Dans ce roman, Amina Damerdji met en scène une famille déchirée par la guerre civile algérienne. Cette guerre et son lot de violences n’a pas seulement coÜté la vie à des hommes, des femmes et des enfants par dizaines de milliers, elle a aussi détruit les liens entre frères, elle a volé leur jeunesse à toute une génération. C’est par le prisme d’une famille que l’autrice a choisi de se placer pour raconter cette guerre, ses effets sur la société, sur les esprits, ses ravages à l’échelle individuelle.

Selma, l’héroïne du roman, est passionnée d’équitation – c’est seulement quand elle vole sur le dos de son étalon que son corps ne lui pèse plus– mais elle est surtout douée d’empathie à l’égard des chevaux. Elle parvient par la douceur et la patience à dresser un étalon rebelle, volontiers méchant avec ceux qui le martyrisent. Faut-il voir là une métaphore de l’art de la paix qui semble si étranger à son pays ? L’autrice prête aussi à Selma le point de vue animaliste d’aujourd’hui qui refuse la violence que s’autorise l’homme envers les bêtes. On peut aussi imaginer que l’étalon fougueux et rebelle est à l’image du peuple algérien, indomptable. En dressant Sheïtane, Selma le sauve de l’équarrisseur.

Selma s’entend mieux avec son oncle Hicham qu’avec ses parents. Hicham, le frère cadet de la famille, vient de finir ses études d’avocat. Il est adoré par sa mère, Mima qui le protège comme le petit dernier. Il écoute de la musique raï très populaire en Algérie. Mais Hicham est revenu différent de ses deux années de service militaire dans le brasier du désert. « Il a rencontré Dieu ». Nous sommes en 1988. Il sera enrôlé par le Front Islamique du Salut et arrêté une première fois, torturé par la DGSN,( la direction générale de la sûreté nationale). Pour obtenir sa libération, son frère s’adresse au ministre mais il doit accepter en échange de participer à un trafic de médicaments. On voit à quel point, répression et corruption pèsent lourd.

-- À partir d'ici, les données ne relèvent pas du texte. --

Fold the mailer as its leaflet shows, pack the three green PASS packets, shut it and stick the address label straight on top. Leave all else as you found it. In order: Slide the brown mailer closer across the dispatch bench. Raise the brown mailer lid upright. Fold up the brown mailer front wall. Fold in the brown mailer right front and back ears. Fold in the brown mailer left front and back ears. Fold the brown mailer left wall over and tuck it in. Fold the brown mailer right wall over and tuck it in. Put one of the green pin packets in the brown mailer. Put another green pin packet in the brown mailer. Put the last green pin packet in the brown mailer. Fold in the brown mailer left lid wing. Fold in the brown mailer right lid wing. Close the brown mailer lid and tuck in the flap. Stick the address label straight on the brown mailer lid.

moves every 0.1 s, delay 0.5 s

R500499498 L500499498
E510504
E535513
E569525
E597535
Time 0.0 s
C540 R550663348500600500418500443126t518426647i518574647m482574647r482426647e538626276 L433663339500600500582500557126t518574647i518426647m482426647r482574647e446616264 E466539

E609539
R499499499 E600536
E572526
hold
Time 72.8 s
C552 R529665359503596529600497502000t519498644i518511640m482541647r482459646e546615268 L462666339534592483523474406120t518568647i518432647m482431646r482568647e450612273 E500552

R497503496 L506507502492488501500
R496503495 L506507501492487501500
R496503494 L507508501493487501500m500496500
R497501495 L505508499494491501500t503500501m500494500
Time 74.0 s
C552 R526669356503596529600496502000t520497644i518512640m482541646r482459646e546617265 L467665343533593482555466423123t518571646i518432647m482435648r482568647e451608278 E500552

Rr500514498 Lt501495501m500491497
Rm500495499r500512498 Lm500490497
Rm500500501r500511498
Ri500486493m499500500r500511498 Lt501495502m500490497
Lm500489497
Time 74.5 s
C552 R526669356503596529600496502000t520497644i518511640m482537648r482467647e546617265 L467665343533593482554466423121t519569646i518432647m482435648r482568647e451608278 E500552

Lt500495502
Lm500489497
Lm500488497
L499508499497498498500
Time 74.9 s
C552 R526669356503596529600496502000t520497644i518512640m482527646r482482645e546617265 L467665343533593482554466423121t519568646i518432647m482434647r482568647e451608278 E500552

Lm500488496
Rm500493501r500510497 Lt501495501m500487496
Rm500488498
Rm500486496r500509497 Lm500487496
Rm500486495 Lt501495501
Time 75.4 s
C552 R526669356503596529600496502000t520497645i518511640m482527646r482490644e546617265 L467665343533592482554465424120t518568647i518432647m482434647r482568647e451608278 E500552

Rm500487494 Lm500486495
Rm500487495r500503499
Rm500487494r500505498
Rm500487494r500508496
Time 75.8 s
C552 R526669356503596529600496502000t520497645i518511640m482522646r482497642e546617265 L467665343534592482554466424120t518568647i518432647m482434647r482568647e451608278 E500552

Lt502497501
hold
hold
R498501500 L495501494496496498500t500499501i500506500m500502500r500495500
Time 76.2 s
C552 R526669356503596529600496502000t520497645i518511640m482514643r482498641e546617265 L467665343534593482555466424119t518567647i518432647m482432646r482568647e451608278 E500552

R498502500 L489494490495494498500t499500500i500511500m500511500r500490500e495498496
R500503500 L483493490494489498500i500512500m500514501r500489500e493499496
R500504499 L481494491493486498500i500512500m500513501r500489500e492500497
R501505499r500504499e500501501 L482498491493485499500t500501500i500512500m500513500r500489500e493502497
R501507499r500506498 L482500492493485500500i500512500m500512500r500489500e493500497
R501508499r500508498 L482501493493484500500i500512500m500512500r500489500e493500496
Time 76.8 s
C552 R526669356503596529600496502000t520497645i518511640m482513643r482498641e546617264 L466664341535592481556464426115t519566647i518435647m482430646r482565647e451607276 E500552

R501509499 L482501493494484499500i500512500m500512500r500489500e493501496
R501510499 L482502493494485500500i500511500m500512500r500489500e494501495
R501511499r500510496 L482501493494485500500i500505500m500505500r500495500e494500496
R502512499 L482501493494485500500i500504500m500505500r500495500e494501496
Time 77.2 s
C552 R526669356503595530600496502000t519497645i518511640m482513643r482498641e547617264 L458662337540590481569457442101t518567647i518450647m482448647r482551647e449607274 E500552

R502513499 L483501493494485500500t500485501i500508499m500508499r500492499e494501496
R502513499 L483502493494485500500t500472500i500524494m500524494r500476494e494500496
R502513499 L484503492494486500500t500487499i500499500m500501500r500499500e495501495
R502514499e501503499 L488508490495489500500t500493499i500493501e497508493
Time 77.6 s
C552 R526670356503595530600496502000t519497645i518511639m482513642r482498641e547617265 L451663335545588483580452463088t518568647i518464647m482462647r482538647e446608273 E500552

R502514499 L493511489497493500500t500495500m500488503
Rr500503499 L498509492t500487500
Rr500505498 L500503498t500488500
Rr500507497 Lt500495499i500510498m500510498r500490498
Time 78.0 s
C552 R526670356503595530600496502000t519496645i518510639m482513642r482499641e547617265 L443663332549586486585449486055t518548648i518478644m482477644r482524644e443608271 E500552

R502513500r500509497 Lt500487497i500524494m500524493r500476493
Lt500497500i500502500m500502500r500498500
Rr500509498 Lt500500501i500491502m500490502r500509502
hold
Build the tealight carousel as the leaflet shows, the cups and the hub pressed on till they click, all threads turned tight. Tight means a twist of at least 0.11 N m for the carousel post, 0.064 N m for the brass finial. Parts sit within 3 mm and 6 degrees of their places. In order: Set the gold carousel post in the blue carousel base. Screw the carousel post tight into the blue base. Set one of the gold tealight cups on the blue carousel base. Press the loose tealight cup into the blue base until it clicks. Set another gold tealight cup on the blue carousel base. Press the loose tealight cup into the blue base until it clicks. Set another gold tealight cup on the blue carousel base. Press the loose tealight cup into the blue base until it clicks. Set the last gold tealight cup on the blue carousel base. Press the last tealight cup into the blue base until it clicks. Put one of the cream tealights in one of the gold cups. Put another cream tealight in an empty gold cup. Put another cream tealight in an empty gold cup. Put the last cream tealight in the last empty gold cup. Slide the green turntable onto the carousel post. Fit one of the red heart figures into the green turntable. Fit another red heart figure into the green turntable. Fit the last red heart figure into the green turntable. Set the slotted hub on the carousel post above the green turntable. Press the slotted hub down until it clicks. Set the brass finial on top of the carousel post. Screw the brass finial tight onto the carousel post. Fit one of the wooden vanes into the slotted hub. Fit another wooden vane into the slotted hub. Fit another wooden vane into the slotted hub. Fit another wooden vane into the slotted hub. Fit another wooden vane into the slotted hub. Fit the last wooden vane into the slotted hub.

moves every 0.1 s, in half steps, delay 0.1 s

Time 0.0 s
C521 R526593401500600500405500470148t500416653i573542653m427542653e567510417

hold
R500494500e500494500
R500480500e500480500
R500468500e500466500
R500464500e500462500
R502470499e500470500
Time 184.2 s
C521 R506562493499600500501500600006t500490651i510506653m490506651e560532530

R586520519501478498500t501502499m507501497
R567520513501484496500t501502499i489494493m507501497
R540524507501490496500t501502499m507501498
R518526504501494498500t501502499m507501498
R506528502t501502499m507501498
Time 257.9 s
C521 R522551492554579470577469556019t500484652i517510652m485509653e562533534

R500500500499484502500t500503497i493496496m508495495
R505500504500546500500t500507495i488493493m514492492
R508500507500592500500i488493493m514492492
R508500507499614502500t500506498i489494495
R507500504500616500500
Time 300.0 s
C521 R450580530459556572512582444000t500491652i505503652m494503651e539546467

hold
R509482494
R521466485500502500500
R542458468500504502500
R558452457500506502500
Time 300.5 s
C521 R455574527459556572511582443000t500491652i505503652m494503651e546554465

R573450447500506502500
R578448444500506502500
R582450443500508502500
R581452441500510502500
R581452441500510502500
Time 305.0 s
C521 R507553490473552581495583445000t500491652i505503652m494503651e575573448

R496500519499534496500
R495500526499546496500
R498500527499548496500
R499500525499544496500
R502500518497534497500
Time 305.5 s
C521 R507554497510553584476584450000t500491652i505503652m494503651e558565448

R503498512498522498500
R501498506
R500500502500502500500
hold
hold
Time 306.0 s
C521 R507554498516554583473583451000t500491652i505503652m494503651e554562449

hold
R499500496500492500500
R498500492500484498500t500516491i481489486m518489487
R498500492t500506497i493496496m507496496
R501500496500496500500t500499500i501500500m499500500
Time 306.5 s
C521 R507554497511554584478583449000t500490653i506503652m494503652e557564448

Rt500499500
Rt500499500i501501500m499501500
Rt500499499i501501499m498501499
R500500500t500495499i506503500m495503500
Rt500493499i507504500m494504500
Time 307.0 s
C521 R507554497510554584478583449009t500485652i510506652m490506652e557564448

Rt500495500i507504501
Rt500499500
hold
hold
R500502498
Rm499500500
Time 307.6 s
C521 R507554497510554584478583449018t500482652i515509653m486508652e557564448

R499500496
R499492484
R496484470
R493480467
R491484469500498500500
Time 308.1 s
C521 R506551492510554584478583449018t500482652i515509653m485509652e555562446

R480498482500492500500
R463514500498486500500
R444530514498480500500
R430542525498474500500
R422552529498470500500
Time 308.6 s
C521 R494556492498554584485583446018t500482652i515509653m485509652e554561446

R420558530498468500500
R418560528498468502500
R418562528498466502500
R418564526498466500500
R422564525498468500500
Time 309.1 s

En 1990, lorsque Ali Belhadj, leader du FIS sera arrêté, Hicham acceptera de le défendre. Ce qui lui vaudra d’être arrêté à nouveau.
Certains attentats attribués aux islamistes sont perpétrés par la police ou par l’armée. Hicham le révèle à sa mère. Comment s’y retrouver, qui croire ? Cette confusion poussera la cousine de Selma qui est journaliste aux limites de la folie.
Au sein du FIS, plusieurs stratégies s’affrontent ; ceux qui mènent le djihad par le vote et ceux qui choisissent la violence. Et du côté du pouvoir, certains préconisent de boucler les islamistes dans des camps en plein désert, d’autres restent attachés à la démocratie. Un membre de la Ligue algérienne des droits de l’homme rétorque : « C’étaient les Français qui parquaient nos parents dans des camps. »

Mouloud Hamrouche, limogé depuis peu, avait « choisi la voie démocratique, la voie des libertés, la voie de la sagesse. »
Parmi les nouveaux partis politiques enfin autorisés, le Front des Forces Socialistes, (FFS) a séduit Zyneb, la mère de Selma, qui espère pouvoir repousser le FLN, « parti unique et poussiéreux, corrompu, militaire. » Mais le FIS a remporté les élections.

Brahim le père de Selma est médecin. À l’hôpital, il opère des jeunes garçons sur lesquels l’État a tiré avec des armes de guerre. Ce sont des milliers de manifestants qui protestent contre la nouvelle carte électorale destinée à modifier l’issue des élections et qui sont sauvagement réprimés.

Le roman débute et se termine par une scène de brutalité extrême, dans le village de Sidi Youcef où les hommes, les femmes et les enfants sont tués à la hache, à la machette ou au sabre par des islamistes déguisés en soldat, des égorgeurs.

L’autrice mêle de façon subtile cet épisode de l’histoire qui l’a touchée de près à la vie romanesque d’une famille. On y apprend beaucoup tout en se passionnant pour l’intrigue.
Dans son précédent roman, Laissez-moi vous rejoindre, c’est par la biographie d’une combattante de la révolution cubaine qu’elle donne de l’humanité à l’histoire. Une marque de fabrique, en quelque sorte ?

Nadine Dutier 
(07/03/24)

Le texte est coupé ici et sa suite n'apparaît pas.